Helena turned from the glass. "If you remain, he will enjoy dismissing you.

If you lie, he will enjoy making you repeat it until the lie breaks in your mouth.

If you resist, he will remember. Go to the dressing room.

Leave the inner door unlatched, not open.

If I call, come. If I do not call, do not invent a reason. "

Agnes's face had become hard with helplessness. "And if he hurts you?"

Helena looked toward the bedroom door. "He will hurt me more if he believes there is an audience whose pity I might keep afterwards. Go."

Agnes obeyed because obedience, in that moment, was the only service left.

She slipped into the dressing room. The inner door closed almost fully, stopping a finger's width from the frame.

Helena rose. She took the wrapper from the chair and put it on over her nightdress, not because modesty mattered between husband and wife, but because cloth, any cloth, gave the body one more second of belonging to itself.

The knock came. It was light. A gentleman's knock. A stranger hearing it might have thought it courteous.

"Come in," Helena said.

Jasper entered as if the room had expected him.

He had removed his evening coat but not his authority.

His waistcoat was dark, his shirt immaculate, his hair still smooth from the dinner hour.

He closed the door behind him and turned the key.

Helena heard the small click and felt the old division happen: the woman outside the locked door continued to exist in society; the woman within it belonged to whatever account her husband chose to write upon her body.

"Agnes is with you?" he asked.

"She was preparing my things."

"How industrious.
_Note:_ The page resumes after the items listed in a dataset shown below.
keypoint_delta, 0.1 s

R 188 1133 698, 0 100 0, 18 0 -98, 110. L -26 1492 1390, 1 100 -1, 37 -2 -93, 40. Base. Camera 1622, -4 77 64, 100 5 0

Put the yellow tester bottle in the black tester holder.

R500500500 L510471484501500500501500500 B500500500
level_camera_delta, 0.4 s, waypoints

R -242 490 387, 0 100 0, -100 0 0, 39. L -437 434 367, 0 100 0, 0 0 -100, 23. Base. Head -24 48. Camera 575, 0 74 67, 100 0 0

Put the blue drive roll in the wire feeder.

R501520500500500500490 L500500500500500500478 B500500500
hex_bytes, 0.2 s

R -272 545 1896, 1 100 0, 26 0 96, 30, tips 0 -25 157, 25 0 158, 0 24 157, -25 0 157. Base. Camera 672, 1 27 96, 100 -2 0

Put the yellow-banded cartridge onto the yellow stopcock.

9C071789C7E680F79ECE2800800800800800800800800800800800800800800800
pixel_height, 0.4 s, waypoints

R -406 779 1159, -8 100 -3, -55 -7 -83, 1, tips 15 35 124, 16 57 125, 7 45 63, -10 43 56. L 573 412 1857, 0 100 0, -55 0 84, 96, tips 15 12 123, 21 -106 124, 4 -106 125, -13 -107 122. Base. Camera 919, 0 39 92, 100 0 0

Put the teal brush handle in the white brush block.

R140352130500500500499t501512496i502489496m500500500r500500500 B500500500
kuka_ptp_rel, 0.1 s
You may tell her tomorrow that industry is admirable when it does not presume emotional importance. Servants who feel too much become inconvenient."

"She feels what loyalty requires."

"Loyalty requires obedience, my dear. Feeling is what women add when obedience alone does not flatter them." He moved toward the fire and warmed one hand though the room was not cold. "You were unwise tonight."

"At dinner?"

"At dinner. At the piano. On the stairs last night.
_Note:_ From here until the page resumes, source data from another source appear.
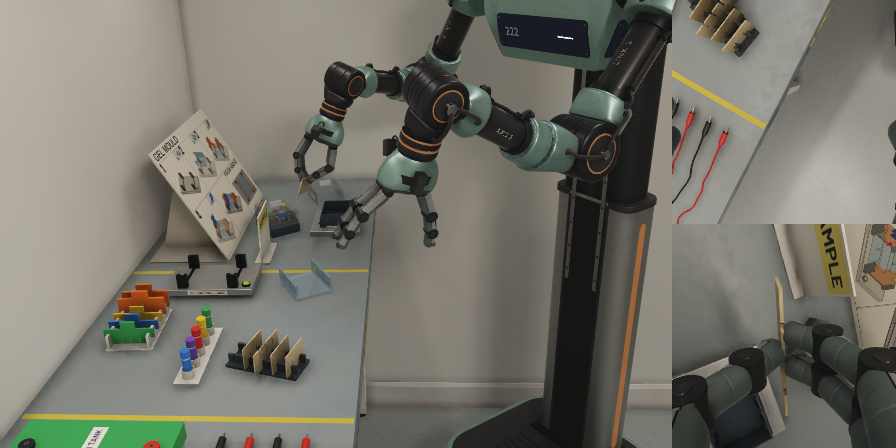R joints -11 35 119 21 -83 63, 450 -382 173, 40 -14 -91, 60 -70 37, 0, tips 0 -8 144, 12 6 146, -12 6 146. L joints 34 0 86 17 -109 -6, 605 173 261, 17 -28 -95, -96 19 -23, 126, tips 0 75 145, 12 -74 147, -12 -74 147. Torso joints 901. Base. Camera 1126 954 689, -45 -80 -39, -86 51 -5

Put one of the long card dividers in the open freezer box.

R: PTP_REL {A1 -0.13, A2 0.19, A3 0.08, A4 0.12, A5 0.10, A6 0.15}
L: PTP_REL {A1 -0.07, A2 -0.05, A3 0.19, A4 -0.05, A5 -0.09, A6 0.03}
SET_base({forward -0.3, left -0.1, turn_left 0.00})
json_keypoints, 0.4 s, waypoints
In the library earlier, I suspect, though I have not yet decided how much of that suspicion amuses me.

You have been collecting little acts of spirit as if they were coins hidden against poverty.

I dislike economies conducted without my knowledge. "

Helena remained near the dressing table. "If I have offended, I am sorry."

He smiled. "No, you are not. Do not spend false currency with me. I know the sound of it. You are sorry that consequences follow. You are sorry that I observe you accurately. You are sorry that Miss Brown watched you too closely and that you liked it. But you are not sorry for the offense itself."

The last words entered her like cold water.

She had expected anger about dinner, about the piano, about Constance's interruption.

She had not expected him to name that small private treachery: that she had liked being spared, liked being seen, liked the way Constance's voice had placed itself between command and obedience even for a few seconds.

"Miss Brown is cataloguing your library," Helena said. "She has no interest in me beyond ordinary courtesy."

"My dear, ordinary courtesy is a cloak people use to carry contraband. I watched her tonight. She has the scholar's vice in its purest form: she believes if she looks hard enough, the world must become legible. It will be instructive to see what she thinks she reads in you."

"There is nothing to read."

"That is my line, not yours." He crossed the room slowly.

"You forget yourself when frightened. You become austere, and austerity in a beautiful woman is a kind of invitation.

Men wish to break it. Women wish to interpret it.

Miss Brown has chosen the second vanity.

I am considering whether to allow her the pleasure. "

Helena lifted her chin. "Do not involve her."